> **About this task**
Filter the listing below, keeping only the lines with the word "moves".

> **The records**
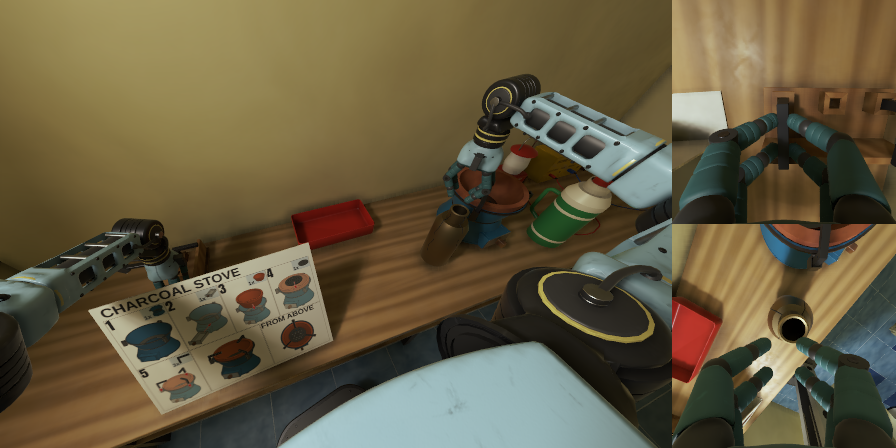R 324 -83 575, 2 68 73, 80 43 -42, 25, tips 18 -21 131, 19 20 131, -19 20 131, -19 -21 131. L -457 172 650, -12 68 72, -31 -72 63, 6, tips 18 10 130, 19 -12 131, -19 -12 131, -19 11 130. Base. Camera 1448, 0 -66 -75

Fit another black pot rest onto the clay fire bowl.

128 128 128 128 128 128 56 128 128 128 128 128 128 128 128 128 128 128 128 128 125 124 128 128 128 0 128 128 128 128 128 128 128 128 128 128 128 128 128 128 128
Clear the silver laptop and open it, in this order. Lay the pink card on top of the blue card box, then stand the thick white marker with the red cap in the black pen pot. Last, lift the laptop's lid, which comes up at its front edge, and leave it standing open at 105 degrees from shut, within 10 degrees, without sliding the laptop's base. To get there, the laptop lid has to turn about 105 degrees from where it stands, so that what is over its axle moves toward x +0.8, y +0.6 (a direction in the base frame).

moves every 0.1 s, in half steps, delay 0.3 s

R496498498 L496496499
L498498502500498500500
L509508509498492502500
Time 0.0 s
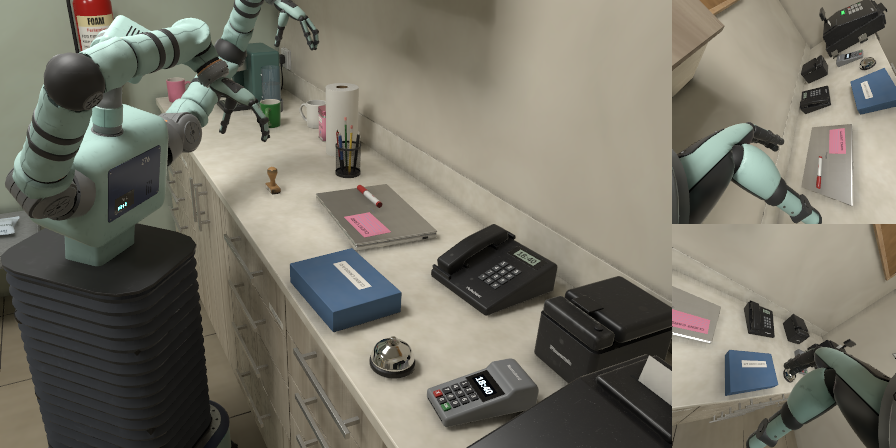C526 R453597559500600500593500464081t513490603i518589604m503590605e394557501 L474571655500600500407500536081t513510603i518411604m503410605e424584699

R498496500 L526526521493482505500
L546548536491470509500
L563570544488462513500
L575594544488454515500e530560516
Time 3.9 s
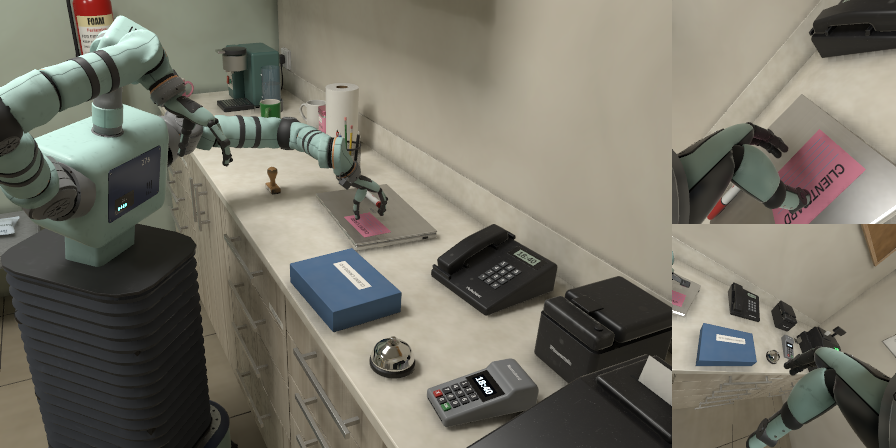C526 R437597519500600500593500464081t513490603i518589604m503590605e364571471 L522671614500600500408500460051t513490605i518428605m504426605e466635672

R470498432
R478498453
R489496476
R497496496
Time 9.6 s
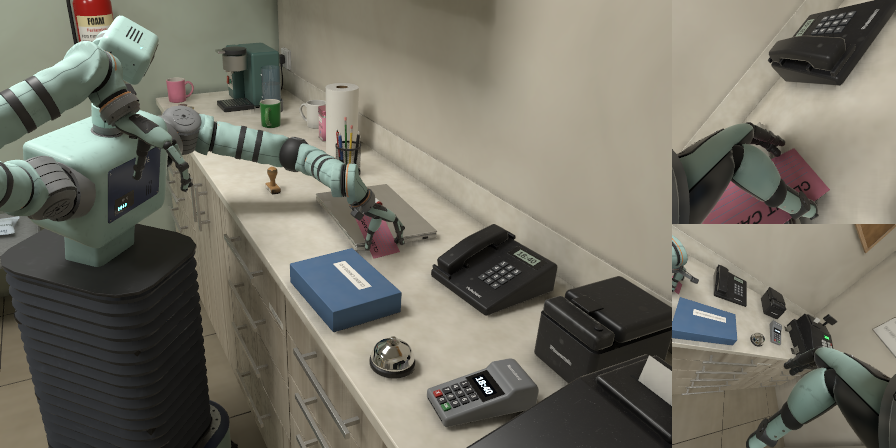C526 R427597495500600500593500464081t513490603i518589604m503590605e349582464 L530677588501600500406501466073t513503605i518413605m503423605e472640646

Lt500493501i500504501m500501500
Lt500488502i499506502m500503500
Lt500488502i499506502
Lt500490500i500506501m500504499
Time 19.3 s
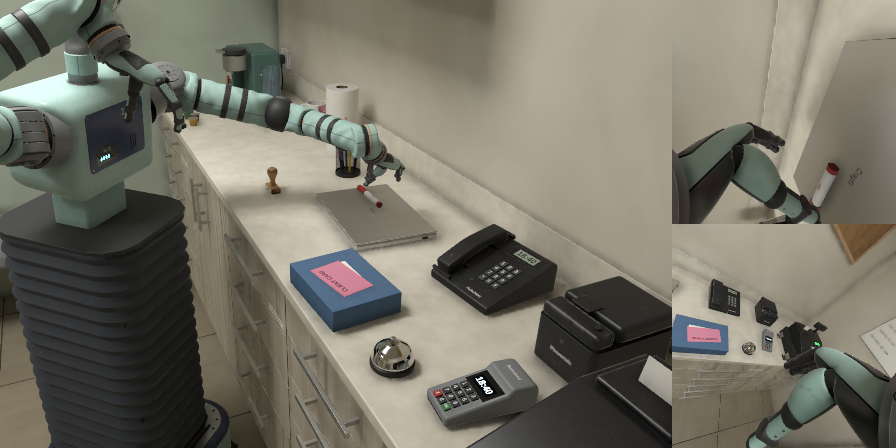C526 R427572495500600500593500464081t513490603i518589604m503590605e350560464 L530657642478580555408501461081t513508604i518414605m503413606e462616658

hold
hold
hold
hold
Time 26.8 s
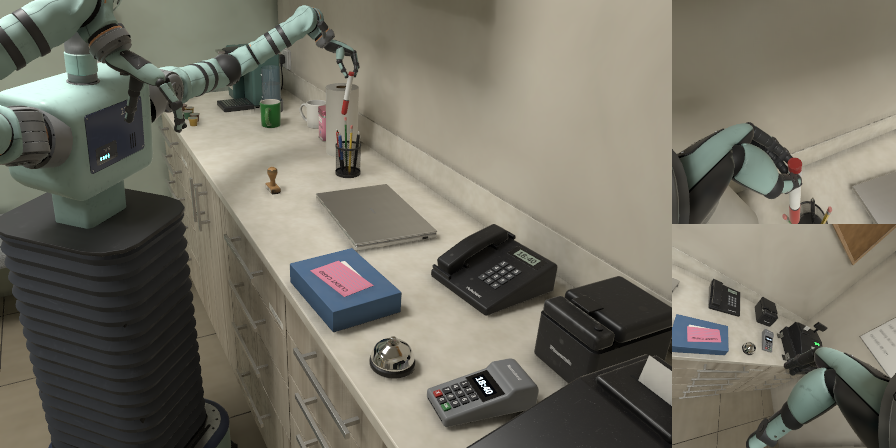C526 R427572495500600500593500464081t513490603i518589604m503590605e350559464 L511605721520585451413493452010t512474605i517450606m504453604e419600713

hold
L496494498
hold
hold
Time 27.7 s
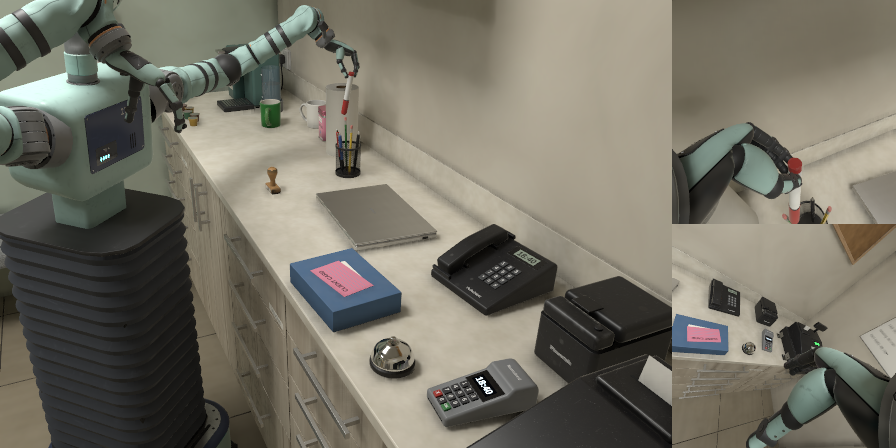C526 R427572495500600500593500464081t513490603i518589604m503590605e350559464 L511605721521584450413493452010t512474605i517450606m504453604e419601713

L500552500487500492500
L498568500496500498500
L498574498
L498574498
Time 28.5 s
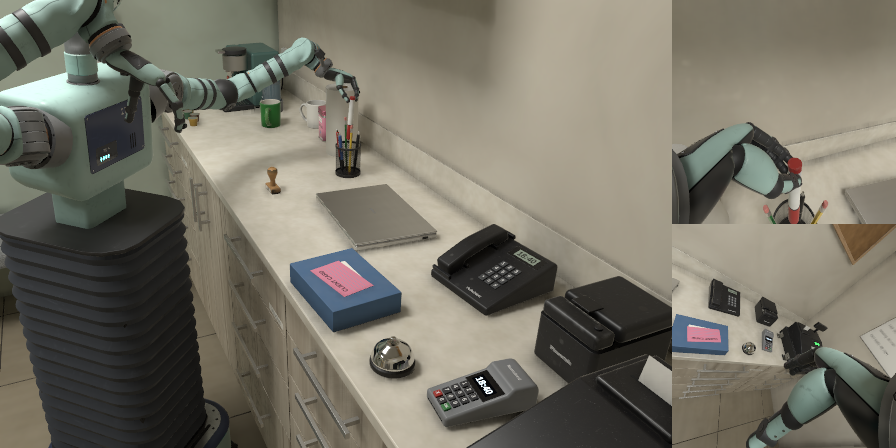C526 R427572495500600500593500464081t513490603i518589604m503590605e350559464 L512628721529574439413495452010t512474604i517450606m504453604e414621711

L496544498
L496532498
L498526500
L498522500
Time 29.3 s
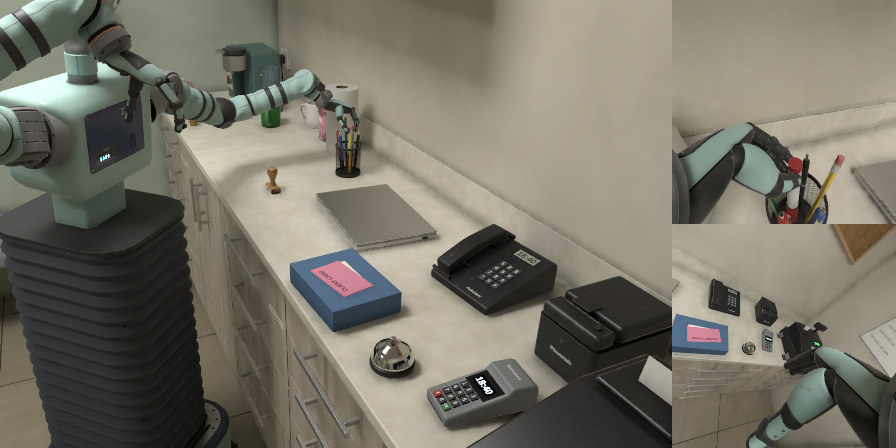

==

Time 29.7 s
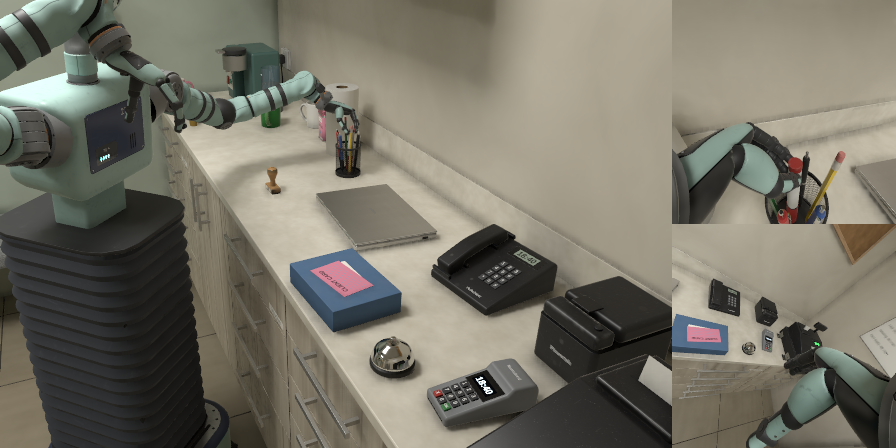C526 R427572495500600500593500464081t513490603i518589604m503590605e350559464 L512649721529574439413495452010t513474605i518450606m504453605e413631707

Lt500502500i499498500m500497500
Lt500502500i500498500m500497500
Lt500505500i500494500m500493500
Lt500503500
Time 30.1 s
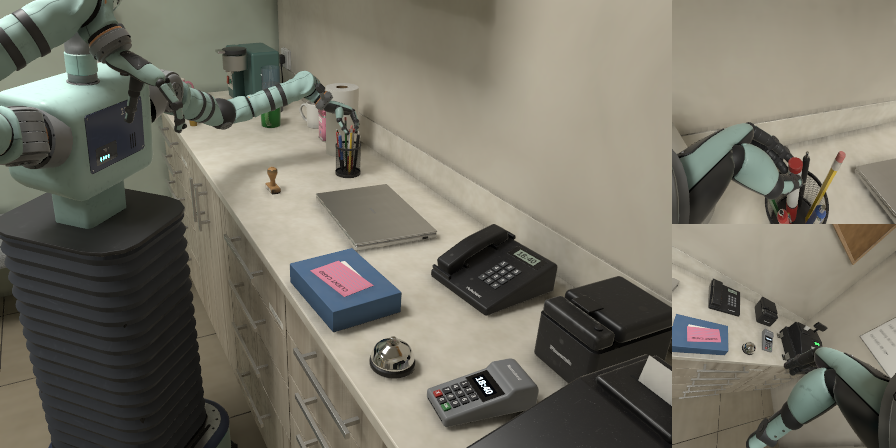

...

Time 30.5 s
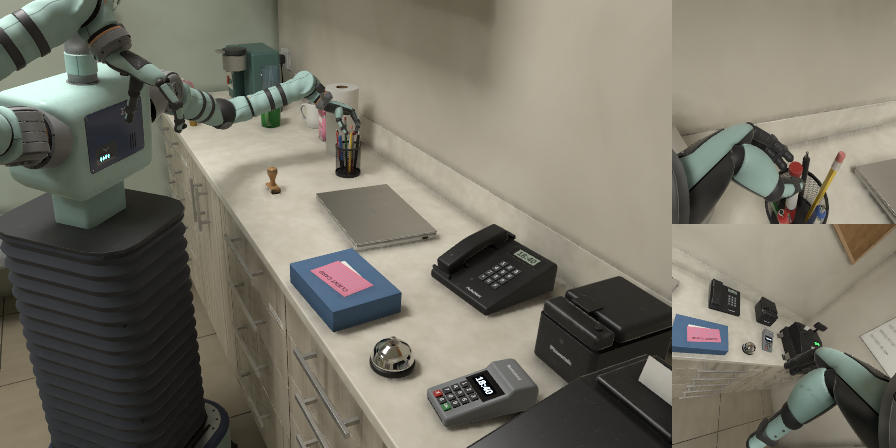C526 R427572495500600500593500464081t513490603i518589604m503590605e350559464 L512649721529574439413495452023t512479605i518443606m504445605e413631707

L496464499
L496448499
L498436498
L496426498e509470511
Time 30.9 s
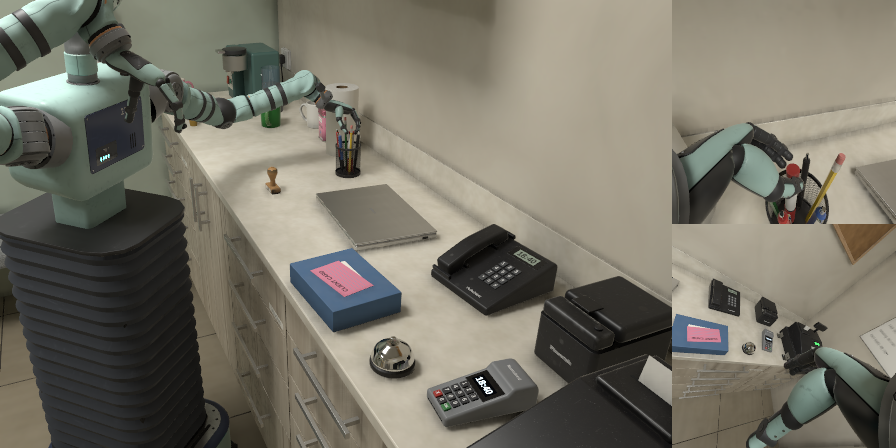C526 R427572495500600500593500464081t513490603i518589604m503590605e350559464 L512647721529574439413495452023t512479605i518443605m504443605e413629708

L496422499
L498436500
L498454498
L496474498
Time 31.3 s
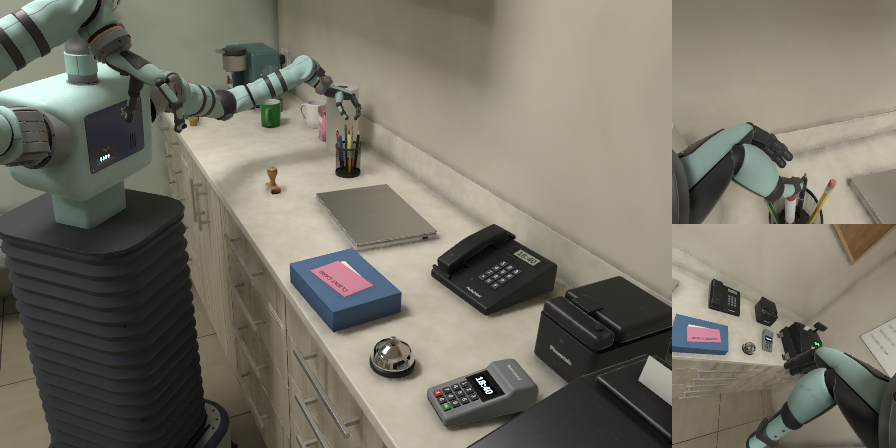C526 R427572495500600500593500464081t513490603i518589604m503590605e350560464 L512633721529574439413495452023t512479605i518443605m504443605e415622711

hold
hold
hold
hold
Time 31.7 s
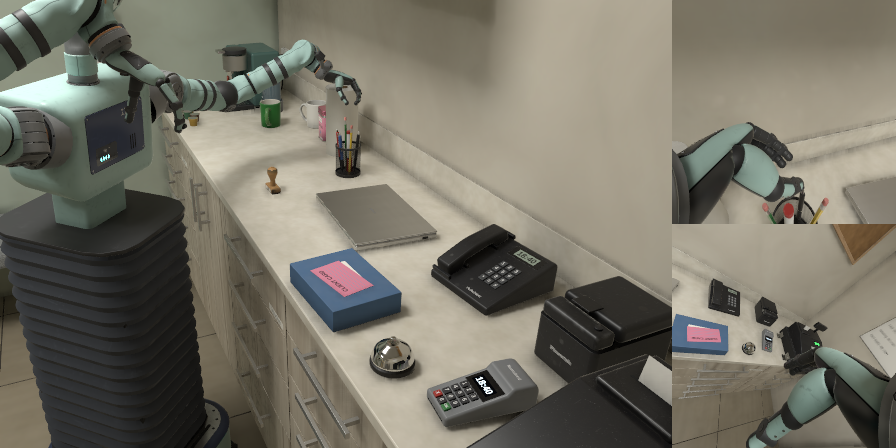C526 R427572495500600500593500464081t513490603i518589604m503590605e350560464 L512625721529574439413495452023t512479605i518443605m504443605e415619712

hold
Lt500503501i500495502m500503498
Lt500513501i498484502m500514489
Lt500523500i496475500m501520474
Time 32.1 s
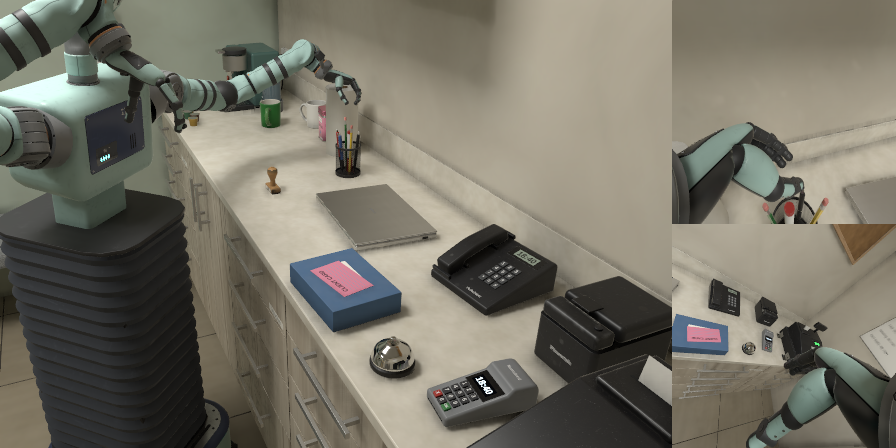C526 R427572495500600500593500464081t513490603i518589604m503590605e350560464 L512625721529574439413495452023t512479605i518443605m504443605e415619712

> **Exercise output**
Clear the silver laptop and open it, in this order. Lay the pink card on top of the blue card box, then stand the thick white marker with the red cap in the black pen pot. Last, lift the laptop's lid, which comes up at its front edge, and leave it standing open at 105 degrees from shut, within 10 degrees, without sliding the laptop's base. To get there, the laptop lid has to turn about 105 degrees from where it stands, so that what is over its axle moves toward x +0.8, y +0.6 (a direction in the base frame).
moves every 0.1 s, in half steps, delay 0.3 s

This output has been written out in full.